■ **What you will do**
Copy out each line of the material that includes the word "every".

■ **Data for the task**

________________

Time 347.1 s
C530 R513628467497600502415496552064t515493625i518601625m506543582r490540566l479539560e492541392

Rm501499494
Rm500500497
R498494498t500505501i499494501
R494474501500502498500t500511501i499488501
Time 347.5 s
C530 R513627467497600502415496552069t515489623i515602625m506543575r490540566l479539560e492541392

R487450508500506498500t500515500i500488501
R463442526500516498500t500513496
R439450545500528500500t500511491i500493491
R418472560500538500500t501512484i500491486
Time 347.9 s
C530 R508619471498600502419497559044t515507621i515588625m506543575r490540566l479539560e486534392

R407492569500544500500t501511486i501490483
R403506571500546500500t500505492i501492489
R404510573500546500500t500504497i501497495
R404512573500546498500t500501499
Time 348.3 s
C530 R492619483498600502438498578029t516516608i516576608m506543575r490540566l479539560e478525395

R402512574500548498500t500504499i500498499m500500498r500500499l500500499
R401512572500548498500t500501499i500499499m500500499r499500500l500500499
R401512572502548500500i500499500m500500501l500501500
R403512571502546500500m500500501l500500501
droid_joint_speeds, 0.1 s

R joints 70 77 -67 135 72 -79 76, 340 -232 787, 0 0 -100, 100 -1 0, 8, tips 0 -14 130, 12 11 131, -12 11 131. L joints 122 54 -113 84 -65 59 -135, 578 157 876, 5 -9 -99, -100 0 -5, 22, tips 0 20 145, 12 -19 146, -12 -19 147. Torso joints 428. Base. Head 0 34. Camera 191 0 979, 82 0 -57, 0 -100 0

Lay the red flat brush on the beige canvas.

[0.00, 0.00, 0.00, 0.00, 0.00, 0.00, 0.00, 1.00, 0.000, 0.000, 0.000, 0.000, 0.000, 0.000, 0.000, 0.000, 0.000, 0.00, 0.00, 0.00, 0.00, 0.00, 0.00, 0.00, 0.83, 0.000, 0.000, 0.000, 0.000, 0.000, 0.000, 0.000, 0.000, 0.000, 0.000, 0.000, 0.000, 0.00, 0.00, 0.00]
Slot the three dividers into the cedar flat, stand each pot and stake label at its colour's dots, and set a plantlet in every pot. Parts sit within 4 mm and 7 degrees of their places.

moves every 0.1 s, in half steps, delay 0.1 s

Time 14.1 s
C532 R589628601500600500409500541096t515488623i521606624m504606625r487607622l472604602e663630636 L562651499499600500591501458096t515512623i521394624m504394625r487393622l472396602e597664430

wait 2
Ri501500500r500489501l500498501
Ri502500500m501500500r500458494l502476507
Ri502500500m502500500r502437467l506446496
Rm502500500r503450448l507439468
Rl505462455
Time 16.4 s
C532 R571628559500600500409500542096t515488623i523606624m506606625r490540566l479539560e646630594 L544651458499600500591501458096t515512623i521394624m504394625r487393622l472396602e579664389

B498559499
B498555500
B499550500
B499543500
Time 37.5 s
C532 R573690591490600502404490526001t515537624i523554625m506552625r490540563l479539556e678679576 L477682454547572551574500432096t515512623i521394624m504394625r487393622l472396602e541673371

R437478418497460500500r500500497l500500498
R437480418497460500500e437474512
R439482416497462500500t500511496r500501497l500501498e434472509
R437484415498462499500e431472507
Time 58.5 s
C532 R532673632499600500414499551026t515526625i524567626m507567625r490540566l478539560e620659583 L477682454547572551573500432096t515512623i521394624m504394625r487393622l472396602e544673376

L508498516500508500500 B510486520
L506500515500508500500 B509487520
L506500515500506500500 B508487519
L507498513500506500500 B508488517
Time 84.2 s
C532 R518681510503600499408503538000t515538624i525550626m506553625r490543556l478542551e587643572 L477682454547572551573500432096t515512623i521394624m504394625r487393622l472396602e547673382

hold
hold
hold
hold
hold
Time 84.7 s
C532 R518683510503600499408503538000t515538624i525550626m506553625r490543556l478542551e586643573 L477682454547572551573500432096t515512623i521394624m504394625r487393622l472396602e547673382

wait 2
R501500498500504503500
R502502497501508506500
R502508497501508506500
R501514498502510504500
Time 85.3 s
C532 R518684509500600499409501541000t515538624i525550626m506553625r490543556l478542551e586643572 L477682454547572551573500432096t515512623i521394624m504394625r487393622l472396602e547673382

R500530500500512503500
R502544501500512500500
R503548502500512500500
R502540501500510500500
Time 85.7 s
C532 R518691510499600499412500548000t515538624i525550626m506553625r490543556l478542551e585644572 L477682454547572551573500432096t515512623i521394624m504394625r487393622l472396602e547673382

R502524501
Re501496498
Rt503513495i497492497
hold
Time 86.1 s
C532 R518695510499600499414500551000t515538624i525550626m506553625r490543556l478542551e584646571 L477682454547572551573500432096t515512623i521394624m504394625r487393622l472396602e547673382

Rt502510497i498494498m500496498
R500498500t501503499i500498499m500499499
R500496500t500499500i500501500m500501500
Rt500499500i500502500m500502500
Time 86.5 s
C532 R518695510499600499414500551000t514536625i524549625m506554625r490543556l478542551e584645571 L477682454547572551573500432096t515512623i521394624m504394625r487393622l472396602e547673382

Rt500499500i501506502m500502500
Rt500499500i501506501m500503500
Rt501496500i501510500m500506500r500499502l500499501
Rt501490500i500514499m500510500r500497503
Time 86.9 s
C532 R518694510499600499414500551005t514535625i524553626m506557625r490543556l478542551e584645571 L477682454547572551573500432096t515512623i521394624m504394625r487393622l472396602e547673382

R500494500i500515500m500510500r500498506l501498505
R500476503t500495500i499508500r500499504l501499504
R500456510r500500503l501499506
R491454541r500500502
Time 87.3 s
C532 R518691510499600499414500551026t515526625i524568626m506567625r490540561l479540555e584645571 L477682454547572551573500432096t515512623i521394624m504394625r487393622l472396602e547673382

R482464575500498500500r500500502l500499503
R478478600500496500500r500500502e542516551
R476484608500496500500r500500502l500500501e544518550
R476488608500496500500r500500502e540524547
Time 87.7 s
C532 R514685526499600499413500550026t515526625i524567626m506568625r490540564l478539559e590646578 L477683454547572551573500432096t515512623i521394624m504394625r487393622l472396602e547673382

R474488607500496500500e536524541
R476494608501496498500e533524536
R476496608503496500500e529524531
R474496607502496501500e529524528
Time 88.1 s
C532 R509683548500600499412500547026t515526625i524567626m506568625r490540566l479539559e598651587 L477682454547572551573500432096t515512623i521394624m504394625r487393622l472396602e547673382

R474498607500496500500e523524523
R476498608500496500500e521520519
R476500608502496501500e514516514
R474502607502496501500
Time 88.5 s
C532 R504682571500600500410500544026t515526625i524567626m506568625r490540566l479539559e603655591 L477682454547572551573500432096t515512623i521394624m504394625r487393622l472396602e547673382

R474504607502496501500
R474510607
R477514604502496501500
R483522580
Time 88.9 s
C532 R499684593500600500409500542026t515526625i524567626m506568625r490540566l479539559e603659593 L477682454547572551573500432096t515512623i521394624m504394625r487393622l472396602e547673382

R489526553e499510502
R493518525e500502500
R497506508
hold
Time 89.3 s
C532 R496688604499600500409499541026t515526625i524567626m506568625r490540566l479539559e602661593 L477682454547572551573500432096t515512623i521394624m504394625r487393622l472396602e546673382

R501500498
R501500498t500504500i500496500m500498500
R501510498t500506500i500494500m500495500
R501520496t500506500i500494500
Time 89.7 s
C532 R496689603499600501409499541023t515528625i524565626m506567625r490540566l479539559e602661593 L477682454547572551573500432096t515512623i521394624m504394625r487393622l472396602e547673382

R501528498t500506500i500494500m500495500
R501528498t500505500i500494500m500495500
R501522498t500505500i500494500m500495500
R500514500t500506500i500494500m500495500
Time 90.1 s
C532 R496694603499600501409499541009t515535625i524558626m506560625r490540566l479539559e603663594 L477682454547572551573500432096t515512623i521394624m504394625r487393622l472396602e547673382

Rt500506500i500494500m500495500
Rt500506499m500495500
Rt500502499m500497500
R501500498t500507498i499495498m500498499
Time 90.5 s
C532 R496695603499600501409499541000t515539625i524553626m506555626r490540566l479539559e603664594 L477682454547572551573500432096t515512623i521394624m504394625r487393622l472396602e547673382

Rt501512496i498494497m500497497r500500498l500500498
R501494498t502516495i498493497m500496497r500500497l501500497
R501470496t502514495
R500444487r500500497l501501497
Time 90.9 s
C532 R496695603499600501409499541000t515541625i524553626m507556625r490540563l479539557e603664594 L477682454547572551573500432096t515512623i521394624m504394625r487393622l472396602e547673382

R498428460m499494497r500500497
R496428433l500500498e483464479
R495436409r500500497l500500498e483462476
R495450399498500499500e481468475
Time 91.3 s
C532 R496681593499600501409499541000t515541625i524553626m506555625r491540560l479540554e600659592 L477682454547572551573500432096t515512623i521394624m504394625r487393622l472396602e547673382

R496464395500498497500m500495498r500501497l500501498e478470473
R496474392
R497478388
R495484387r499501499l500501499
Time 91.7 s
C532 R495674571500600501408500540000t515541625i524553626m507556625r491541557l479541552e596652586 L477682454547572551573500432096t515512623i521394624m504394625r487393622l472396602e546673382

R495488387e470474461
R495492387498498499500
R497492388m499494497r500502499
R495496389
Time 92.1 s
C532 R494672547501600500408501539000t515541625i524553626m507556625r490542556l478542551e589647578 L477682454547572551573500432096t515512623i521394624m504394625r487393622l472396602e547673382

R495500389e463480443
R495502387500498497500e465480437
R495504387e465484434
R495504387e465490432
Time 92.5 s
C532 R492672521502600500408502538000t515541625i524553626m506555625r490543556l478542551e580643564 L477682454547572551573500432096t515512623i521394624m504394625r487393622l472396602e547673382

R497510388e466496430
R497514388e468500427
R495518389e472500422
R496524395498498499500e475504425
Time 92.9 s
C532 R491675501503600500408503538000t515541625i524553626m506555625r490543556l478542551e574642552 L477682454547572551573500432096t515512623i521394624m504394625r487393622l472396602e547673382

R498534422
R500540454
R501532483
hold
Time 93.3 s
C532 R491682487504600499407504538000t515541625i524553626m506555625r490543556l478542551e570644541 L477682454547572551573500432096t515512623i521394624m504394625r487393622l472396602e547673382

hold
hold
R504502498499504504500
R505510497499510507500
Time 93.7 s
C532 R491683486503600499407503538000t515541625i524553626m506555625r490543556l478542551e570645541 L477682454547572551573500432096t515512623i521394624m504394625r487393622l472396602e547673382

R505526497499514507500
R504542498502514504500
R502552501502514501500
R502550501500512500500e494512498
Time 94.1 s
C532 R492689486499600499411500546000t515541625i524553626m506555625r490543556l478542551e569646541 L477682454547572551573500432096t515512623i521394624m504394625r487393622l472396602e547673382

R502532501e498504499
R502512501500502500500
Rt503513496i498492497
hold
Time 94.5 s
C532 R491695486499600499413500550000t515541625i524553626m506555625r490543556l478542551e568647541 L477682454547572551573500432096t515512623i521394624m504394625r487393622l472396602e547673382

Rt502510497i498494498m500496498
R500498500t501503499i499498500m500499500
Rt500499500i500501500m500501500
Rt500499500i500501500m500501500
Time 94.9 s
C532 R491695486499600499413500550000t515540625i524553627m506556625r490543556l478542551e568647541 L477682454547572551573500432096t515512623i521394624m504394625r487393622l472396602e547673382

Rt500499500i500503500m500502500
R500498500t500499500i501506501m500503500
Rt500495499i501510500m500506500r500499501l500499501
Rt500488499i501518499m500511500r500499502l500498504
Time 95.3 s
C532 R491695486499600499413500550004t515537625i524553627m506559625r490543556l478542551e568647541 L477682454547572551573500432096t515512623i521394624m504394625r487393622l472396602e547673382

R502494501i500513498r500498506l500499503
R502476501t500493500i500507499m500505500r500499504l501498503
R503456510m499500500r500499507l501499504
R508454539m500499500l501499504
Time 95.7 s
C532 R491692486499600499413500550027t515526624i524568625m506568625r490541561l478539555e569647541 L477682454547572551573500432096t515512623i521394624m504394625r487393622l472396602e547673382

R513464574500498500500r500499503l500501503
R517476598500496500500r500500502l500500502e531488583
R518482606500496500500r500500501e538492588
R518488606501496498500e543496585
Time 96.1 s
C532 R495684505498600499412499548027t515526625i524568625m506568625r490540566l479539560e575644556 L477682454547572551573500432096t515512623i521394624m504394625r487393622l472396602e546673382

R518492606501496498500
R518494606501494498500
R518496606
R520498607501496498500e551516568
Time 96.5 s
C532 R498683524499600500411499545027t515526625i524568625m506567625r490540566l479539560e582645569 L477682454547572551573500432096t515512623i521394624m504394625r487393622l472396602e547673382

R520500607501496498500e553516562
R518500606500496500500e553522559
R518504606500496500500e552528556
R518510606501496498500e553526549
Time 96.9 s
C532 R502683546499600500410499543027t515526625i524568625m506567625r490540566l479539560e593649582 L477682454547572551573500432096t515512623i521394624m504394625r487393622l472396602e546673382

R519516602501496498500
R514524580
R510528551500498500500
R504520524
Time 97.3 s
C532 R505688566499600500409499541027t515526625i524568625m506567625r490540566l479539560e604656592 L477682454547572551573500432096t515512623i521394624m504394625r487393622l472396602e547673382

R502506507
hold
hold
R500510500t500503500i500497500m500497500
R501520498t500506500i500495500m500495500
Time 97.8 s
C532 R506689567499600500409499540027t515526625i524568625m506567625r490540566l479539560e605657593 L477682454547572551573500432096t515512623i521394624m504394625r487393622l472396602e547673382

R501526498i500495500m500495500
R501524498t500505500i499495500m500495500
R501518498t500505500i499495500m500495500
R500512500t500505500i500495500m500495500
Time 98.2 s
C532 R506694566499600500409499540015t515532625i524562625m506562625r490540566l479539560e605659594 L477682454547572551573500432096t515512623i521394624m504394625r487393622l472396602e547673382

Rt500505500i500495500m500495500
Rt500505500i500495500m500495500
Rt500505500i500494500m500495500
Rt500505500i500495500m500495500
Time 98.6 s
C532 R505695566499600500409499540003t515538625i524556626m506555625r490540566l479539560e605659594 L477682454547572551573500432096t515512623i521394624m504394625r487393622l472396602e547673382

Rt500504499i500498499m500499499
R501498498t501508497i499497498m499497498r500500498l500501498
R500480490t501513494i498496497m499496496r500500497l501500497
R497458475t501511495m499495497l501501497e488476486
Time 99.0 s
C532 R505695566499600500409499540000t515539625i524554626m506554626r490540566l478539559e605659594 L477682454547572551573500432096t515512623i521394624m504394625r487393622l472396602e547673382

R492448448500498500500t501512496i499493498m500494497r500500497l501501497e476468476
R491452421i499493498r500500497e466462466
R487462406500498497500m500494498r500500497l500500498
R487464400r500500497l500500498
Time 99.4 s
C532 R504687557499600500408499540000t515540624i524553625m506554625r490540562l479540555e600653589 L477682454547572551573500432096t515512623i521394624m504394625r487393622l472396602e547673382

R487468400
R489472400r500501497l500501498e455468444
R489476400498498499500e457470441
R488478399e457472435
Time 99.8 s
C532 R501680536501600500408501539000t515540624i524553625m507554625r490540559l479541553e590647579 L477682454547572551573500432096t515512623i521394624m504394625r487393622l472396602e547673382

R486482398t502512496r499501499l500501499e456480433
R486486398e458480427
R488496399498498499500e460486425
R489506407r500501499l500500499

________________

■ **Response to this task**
Slot the three dividers into the cedar flat, stand each pot and stake label at its colour's dots, and set a plantlet in every pot. Parts sit within 4 mm and 7 degrees of their places.
moves every 0.1 s, in half steps, delay 0.1 s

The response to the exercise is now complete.